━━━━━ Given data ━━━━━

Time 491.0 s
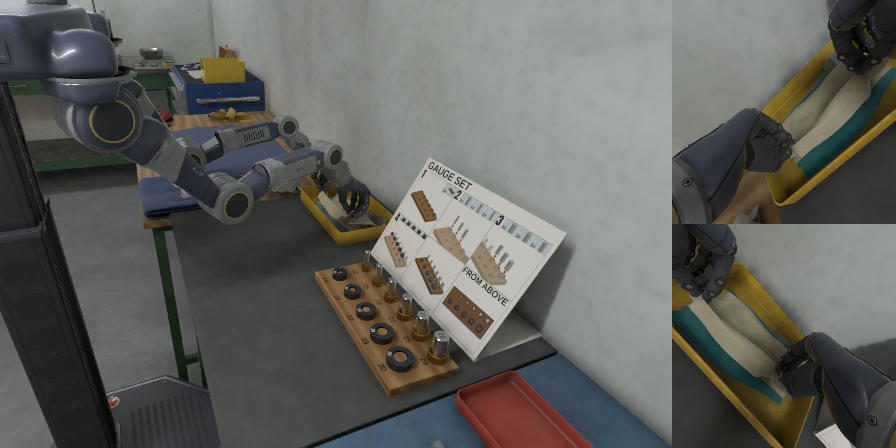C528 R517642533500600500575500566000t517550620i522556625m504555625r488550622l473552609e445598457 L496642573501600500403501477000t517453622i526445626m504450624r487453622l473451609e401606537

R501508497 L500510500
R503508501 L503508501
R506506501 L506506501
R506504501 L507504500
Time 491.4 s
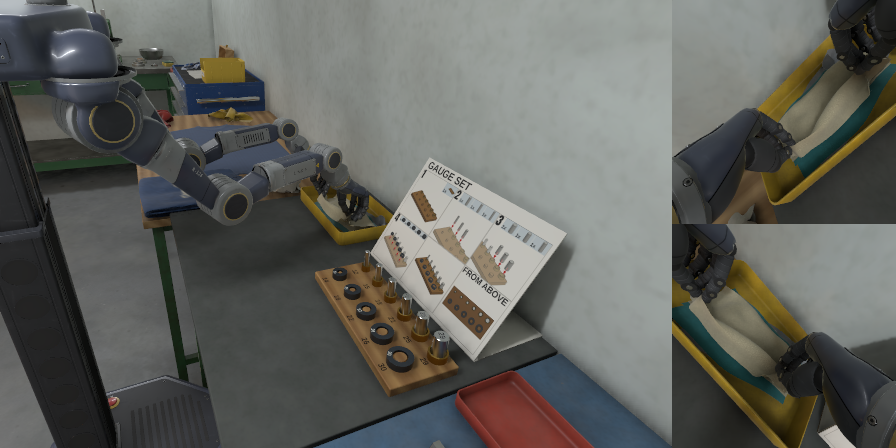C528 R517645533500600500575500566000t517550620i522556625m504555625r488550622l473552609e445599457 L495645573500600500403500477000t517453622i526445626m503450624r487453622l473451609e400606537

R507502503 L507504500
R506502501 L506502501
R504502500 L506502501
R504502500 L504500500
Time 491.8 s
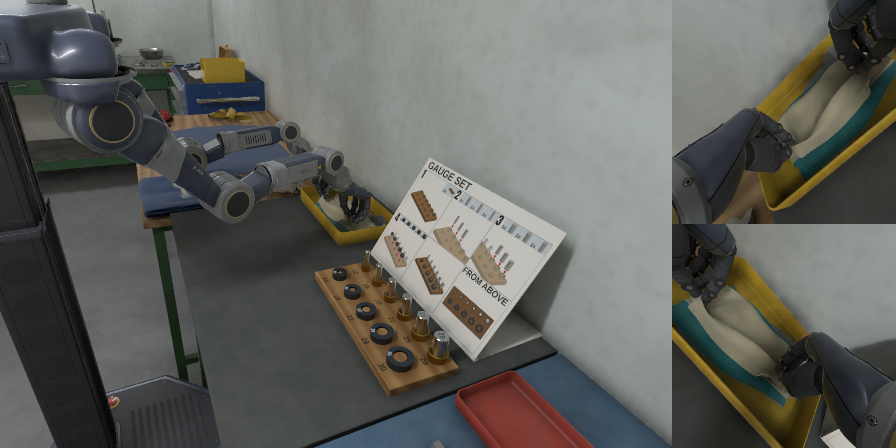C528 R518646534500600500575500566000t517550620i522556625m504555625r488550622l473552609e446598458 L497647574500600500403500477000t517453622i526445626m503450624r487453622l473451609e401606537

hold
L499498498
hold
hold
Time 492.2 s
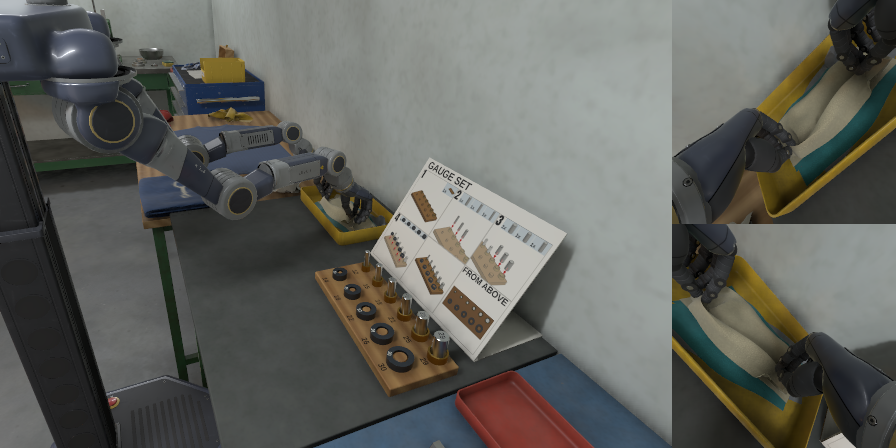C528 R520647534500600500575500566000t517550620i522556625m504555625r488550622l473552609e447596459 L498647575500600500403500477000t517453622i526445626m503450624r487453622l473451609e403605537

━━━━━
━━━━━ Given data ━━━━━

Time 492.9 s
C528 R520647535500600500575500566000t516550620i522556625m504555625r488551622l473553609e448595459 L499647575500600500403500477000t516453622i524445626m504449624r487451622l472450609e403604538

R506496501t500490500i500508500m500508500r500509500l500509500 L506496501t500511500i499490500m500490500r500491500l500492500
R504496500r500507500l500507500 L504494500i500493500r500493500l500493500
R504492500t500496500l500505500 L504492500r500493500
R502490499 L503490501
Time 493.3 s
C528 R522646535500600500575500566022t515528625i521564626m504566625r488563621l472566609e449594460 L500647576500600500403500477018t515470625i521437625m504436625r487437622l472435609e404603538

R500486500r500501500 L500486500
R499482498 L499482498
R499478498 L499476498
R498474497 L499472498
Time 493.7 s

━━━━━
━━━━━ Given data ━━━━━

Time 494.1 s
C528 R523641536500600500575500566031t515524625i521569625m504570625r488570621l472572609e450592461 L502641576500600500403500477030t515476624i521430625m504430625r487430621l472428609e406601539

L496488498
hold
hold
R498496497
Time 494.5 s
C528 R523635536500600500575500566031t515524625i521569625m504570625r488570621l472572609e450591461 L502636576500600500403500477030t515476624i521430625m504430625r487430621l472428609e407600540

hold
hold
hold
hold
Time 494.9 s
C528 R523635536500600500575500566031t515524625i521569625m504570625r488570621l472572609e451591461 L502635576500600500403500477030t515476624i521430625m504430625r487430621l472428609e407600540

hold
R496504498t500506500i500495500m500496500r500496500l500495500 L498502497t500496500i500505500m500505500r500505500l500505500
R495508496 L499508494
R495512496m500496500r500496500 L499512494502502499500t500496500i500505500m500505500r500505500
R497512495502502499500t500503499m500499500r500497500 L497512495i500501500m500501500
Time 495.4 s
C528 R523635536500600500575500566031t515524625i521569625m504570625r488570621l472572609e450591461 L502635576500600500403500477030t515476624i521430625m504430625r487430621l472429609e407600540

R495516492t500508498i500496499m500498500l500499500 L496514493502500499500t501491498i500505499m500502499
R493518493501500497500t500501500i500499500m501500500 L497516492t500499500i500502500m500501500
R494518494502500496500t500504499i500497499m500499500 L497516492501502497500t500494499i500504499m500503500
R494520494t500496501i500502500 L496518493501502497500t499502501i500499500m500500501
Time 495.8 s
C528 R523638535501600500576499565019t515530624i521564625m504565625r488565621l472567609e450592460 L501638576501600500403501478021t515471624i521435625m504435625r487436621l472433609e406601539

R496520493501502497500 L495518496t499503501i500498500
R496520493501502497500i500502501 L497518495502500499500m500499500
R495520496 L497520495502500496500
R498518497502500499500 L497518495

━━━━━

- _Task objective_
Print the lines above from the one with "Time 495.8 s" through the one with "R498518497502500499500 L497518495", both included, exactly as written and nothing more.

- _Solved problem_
Time 495.8 s
C528 R523638535501600500576499565019t515530624i521564625m504565625r488565621l472567609e450592460 L501638576501600500403501478021t515471624i521435625m504435625r487436621l472433609e406601539

R496520493501502497500 L495518496t499503501i500498500
R496520493501502497500i500502501 L497518495502500499500m500499500
R495520496 L497520495502500496500
R498518497502500499500 L497518495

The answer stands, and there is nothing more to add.